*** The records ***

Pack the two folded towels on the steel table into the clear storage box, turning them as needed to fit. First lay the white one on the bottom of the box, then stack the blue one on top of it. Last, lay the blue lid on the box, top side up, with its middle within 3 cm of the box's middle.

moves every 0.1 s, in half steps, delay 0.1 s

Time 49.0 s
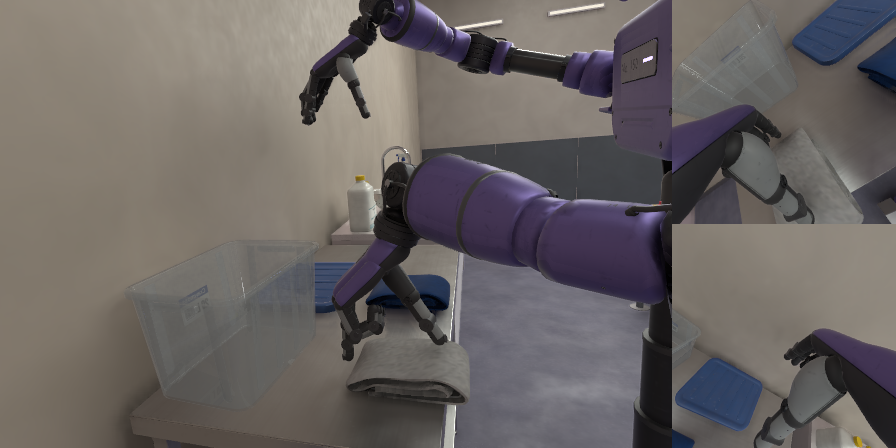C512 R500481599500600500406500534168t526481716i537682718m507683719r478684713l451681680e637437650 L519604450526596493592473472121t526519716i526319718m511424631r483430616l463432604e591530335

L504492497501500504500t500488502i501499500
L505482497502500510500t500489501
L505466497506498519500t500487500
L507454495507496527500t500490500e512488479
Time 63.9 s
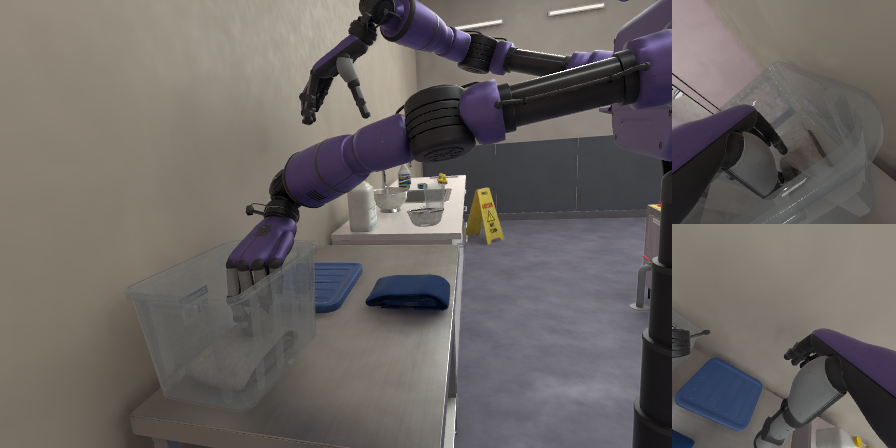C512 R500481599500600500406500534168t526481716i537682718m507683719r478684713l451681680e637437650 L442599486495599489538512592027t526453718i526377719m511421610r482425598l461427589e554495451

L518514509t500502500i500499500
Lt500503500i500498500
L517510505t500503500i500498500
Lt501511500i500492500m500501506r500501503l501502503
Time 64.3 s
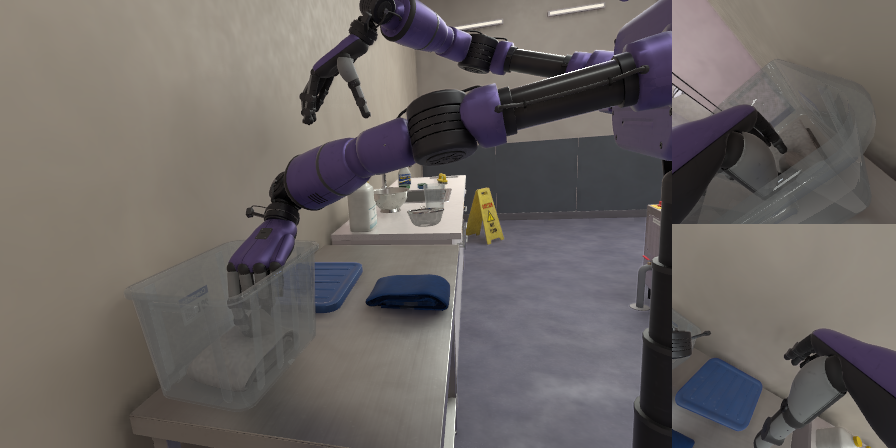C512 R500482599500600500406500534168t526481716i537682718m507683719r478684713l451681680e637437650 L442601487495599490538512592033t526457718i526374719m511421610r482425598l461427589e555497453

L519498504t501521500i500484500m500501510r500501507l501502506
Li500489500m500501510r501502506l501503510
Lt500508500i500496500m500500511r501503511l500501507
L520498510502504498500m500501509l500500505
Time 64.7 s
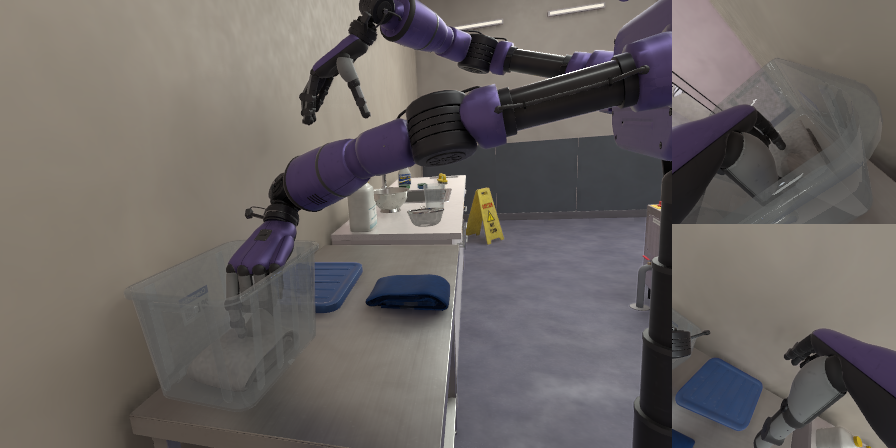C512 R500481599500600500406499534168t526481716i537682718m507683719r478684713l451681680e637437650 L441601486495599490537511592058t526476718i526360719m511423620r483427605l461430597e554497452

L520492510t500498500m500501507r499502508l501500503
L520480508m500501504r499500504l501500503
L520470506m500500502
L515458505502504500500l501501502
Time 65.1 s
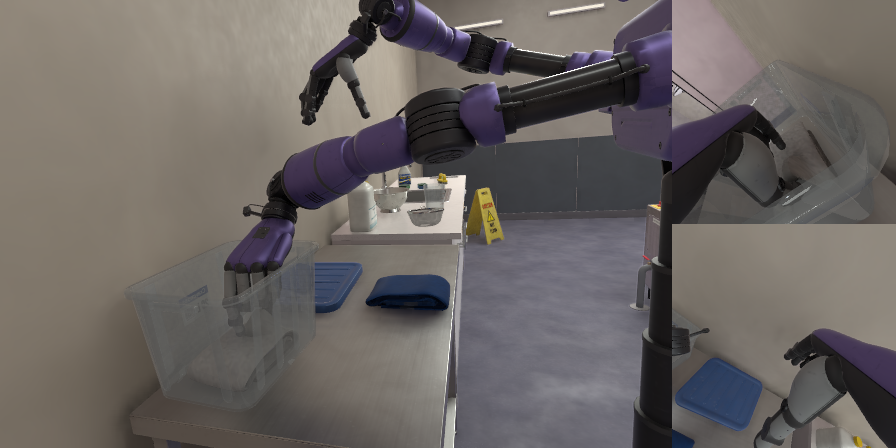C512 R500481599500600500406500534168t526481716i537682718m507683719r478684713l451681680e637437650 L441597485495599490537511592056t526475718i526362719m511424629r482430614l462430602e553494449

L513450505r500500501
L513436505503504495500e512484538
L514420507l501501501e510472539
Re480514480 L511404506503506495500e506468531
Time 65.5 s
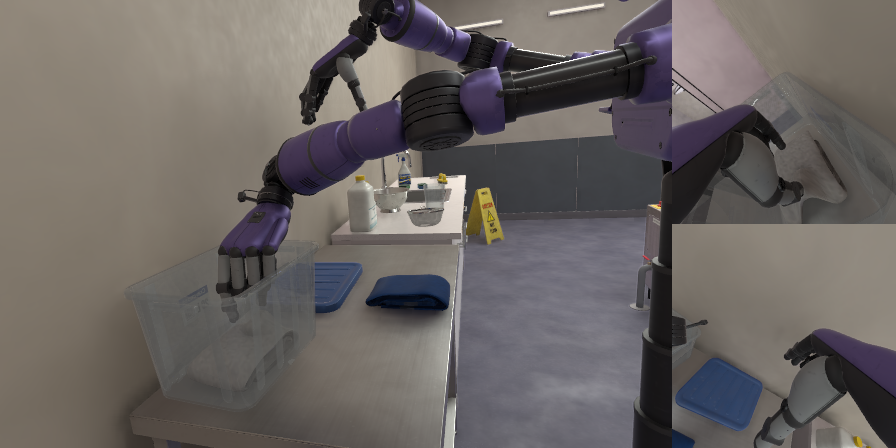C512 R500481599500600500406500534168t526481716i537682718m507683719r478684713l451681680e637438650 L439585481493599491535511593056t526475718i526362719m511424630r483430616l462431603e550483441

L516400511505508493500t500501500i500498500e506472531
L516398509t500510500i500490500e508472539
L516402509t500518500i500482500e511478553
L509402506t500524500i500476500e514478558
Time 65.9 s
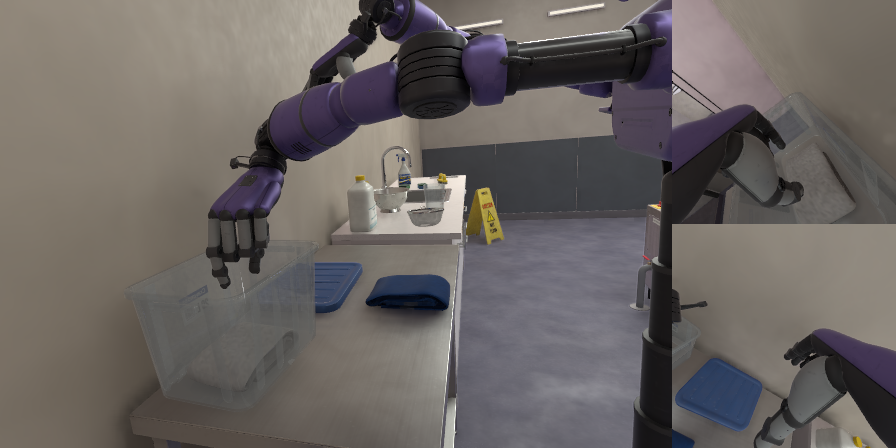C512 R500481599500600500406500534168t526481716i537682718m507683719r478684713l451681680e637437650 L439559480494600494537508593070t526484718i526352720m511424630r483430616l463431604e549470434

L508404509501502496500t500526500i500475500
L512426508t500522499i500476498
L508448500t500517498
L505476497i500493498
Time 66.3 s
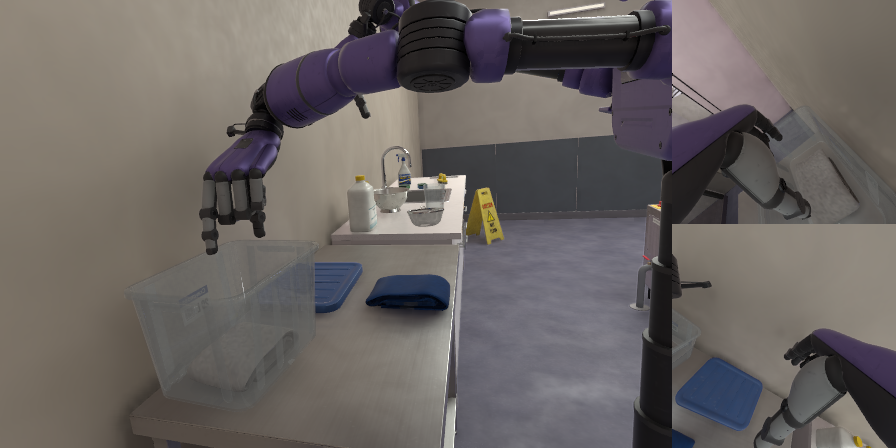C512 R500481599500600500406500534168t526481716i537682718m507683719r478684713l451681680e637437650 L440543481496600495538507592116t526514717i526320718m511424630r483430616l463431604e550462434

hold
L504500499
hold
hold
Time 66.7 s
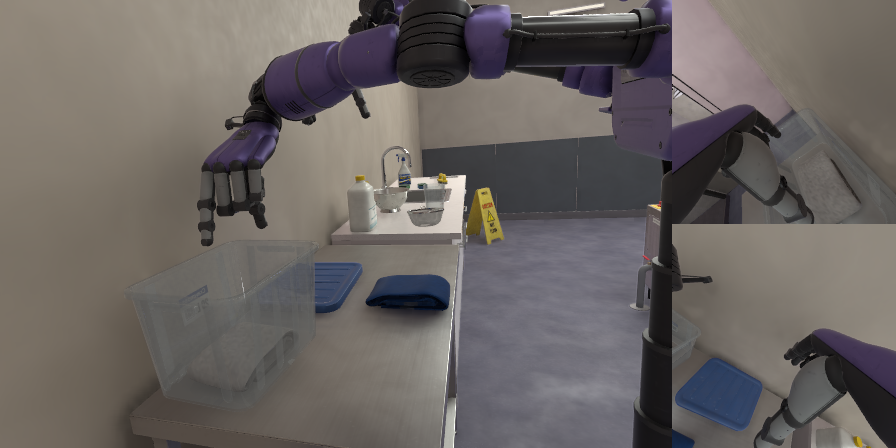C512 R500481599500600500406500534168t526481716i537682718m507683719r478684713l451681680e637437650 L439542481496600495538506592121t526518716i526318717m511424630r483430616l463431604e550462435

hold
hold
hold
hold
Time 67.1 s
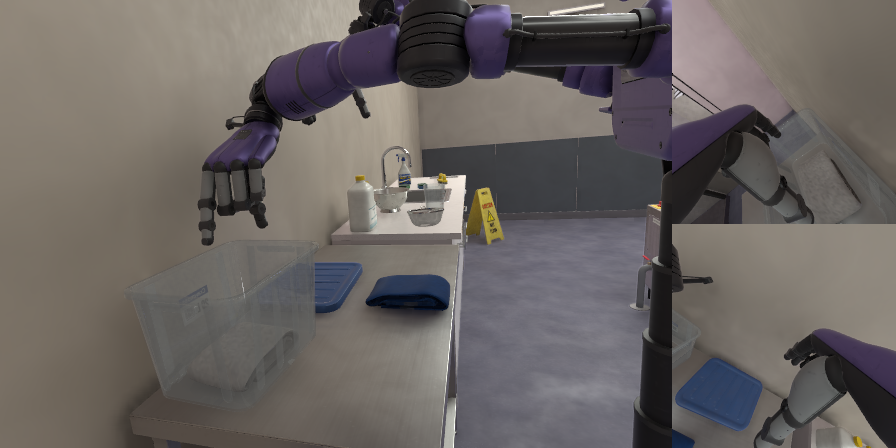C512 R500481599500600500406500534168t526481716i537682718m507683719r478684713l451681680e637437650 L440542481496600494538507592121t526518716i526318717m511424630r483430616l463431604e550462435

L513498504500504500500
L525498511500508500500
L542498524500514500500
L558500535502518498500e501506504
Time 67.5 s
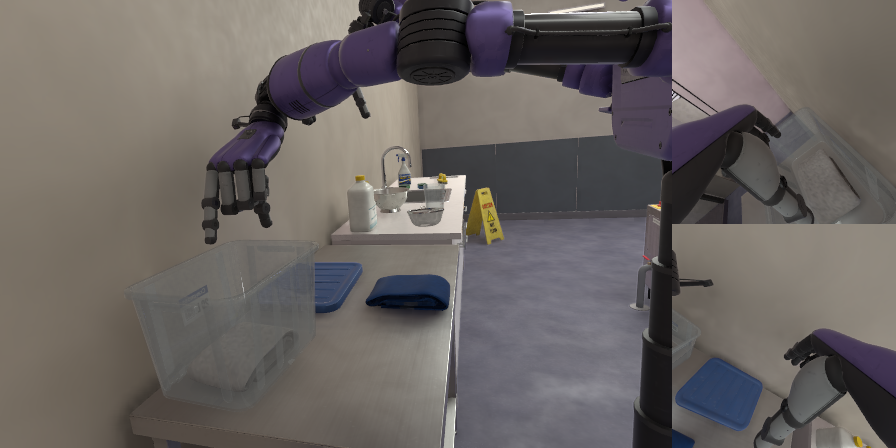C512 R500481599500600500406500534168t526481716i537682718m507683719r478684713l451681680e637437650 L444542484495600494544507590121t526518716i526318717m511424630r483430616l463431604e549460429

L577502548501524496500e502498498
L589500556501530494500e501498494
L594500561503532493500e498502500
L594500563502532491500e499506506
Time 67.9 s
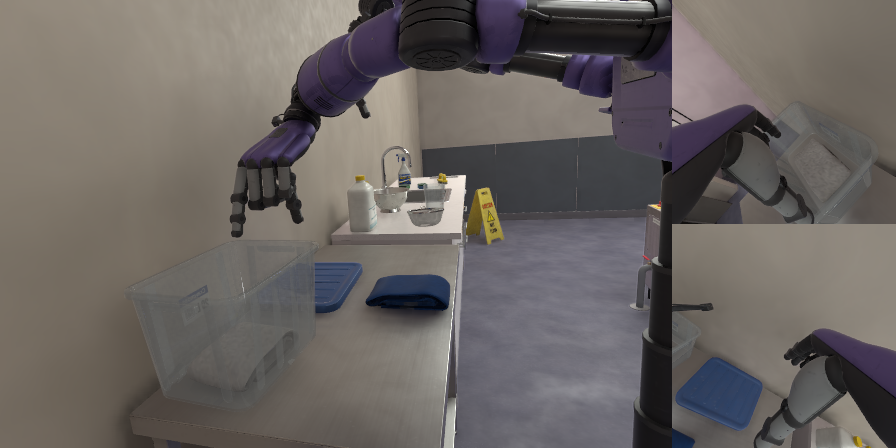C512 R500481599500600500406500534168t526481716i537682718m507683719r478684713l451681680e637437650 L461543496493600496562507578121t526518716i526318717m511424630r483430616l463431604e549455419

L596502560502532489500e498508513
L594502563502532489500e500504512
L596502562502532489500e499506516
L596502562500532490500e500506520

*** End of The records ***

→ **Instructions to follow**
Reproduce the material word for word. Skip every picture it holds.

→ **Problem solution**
Pack the two folded towels on the steel table into the clear storage box, turning them as needed to fit. First lay the white one on the bottom of the box, then stack the blue one on top of it. Last, lay the blue lid on the box, top side up, with its middle within 3 cm of the box's middle.

moves every 0.1 s, in half steps, delay 0.1 s

Time 49.0 s
C512 R500481599500600500406500534168t526481716i537682718m507683719r478684713l451681680e637437650 L519604450526596493592473472121t526519716i526319718m511424631r483430616l463432604e591530335

L504492497501500504500t500488502i501499500
L505482497502500510500t500489501
L505466497506498519500t500487500
L507454495507496527500t500490500e512488479
Time 63.9 s
C512 R500481599500600500406500534168t526481716i537682718m507683719r478684713l451681680e637437650 L442599486495599489538512592027t526453718i526377719m511421610r482425598l461427589e554495451

L518514509t500502500i500499500
Lt500503500i500498500
L517510505t500503500i500498500
Lt501511500i500492500m500501506r500501503l501502503
Time 64.3 s
C512 R500482599500600500406500534168t526481716i537682718m507683719r478684713l451681680e637437650 L442601487495599490538512592033t526457718i526374719m511421610r482425598l461427589e555497453

L519498504t501521500i500484500m500501510r500501507l501502506
Li500489500m500501510r501502506l501503510
Lt500508500i500496500m500500511r501503511l500501507
L520498510502504498500m500501509l500500505
Time 64.7 s
C512 R500481599500600500406499534168t526481716i537682718m507683719r478684713l451681680e637437650 L441601486495599490537511592058t526476718i526360719m511423620r483427605l461430597e554497452

L520492510t500498500m500501507r499502508l501500503
L520480508m500501504r499500504l501500503
L520470506m500500502
L515458505502504500500l501501502
Time 65.1 s
C512 R500481599500600500406500534168t526481716i537682718m507683719r478684713l451681680e637437650 L441597485495599490537511592056t526475718i526362719m511424629r482430614l462430602e553494449

L513450505r500500501
L513436505503504495500e512484538
L514420507l501501501e510472539
Re480514480 L511404506503506495500e506468531
Time 65.5 s
C512 R500481599500600500406500534168t526481716i537682718m507683719r478684713l451681680e637438650 L439585481493599491535511593056t526475718i526362719m511424630r483430616l462431603e550483441

L516400511505508493500t500501500i500498500e506472531
L516398509t500510500i500490500e508472539
L516402509t500518500i500482500e511478553
L509402506t500524500i500476500e514478558
Time 65.9 s
C512 R500481599500600500406500534168t526481716i537682718m507683719r478684713l451681680e637437650 L439559480494600494537508593070t526484718i526352720m511424630r483430616l463431604e549470434

L508404509501502496500t500526500i500475500
L512426508t500522499i500476498
L508448500t500517498
L505476497i500493498
Time 66.3 s
C512 R500481599500600500406500534168t526481716i537682718m507683719r478684713l451681680e637437650 L440543481496600495538507592116t526514717i526320718m511424630r483430616l463431604e550462434

hold
L504500499
hold
hold
Time 66.7 s
C512 R500481599500600500406500534168t526481716i537682718m507683719r478684713l451681680e637437650 L439542481496600495538506592121t526518716i526318717m511424630r483430616l463431604e550462435

hold
hold
hold
hold
Time 67.1 s
C512 R500481599500600500406500534168t526481716i537682718m507683719r478684713l451681680e637437650 L440542481496600494538507592121t526518716i526318717m511424630r483430616l463431604e550462435

L513498504500504500500
L525498511500508500500
L542498524500514500500
L558500535502518498500e501506504
Time 67.5 s
C512 R500481599500600500406500534168t526481716i537682718m507683719r478684713l451681680e637437650 L444542484495600494544507590121t526518716i526318717m511424630r483430616l463431604e549460429

L577502548501524496500e502498498
L589500556501530494500e501498494
L594500561503532493500e498502500
L594500563502532491500e499506506
Time 67.9 s
C512 R500481599500600500406500534168t526481716i537682718m507683719r478684713l451681680e637437650 L461543496493600496562507578121t526518716i526318717m511424630r483430616l463431604e549455419

L596502560502532489500e498508513
L594502563502532489500e500504512
L596502562502532489500e499506516
L596502562500532490500e500506520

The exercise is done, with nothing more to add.